In Docker, `yt-dlp` is installed from pip into the hardcoded virtualenv
`/opt/yt-dlp`. The image build creates that virtualenv and fails if
`/opt/yt-dlp/bin/yt-dlp` is not available. Docker sets
`YT_DLP_FEED_PIP_TOOL_UPDATES_ENABLED=true`, which makes the server check for a
newer pip package on startup and then weekly. The matching config
section is named `pip_tool_updates` to make clear this is only for the
Docker/pip-managed `yt-dlp` install, not a general app updater. Runtime update
failures are logged and the existing `/opt/yt-dlp` install stays in use. While
an update runs, new metadata refreshes and uncached audio downloads wait; cached
media, index pages, and health checks remain available.

## Docker Compose With Tailscale

`compose.yaml` runs the app behind a Tailscale sidecar. The app shares the
sidecar network namespace and listens only on `127.0.0.1:8080`; Tailscale Serve
accepts tailnet HTTP on port 80 and HTTPS on port 443, then proxies both to the
app's internal port 8080. Tailscale ACLs provide the tailnet access control
layer, so the app's built-in Basic auth stays disabled in the provided container
config.

Create the ignored runtime config from the tracked template. For Compose, set
`server.bind: "127.0.0.1:8080"` so the app only listens inside the shared
Tailscale network namespace:

```sh
cp config.example.yaml config.yaml
```

Then edit `config.yaml` for your private feed list and Compose bind address.

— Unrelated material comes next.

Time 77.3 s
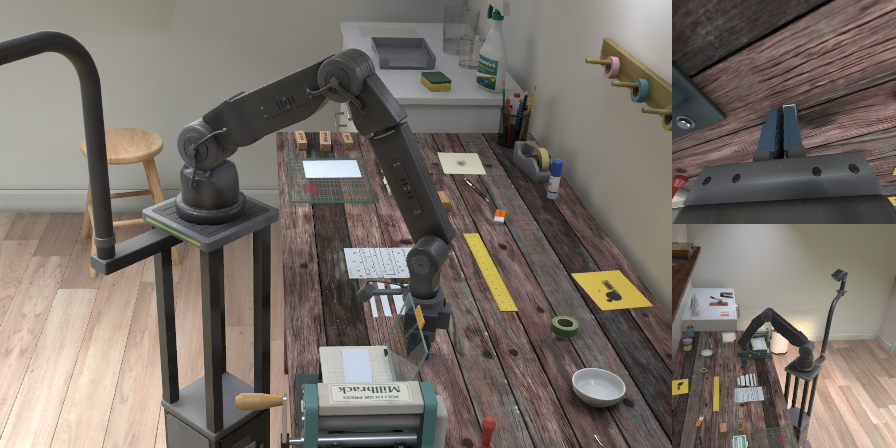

Create a reusable or ephemeral auth key in Tailscale, then start the stack:

```sh
export TS_AUTHKEY="tskey-auth-..."
docker compose up -d --build
```

Compose mounts the ignored root `config.yaml` into the app container at
`/config/config.yaml` and passes `--data-dir /data` so media and metadata live
on the Docker volume.

Optional environment variables:

- `TAILSCALE_HOSTNAME=yt-dlp-feed` changes the MagicDNS machine name.
- `TS_EXTRA_ARGS=--advertise-tags=tag:container` is useful when authenticating
with an OAuth client secret or a tagged auth key.
- `RUST_LOG=yt_dlp_feed=debug,yt_dlp=debug,tower_http=debug` enables verbose
server logs.

The Serve config lives at `docker/tailscale/serve.json` and uses
`${TS_CERT_DOMAIN}` so Tailscale fills in the node's DNS name. It maps both
`${TS_CERT_DOMAIN}:80` and `${TS_CERT_DOMAIN}:443` to
`http://127.0.0.1:8080`. It keeps `AllowFunnel` set to `false`, which exposes
the service only to your tailnet. Set that value to `true` only if you
intentionally want public Funnel ingress and your tailnet policy allows it.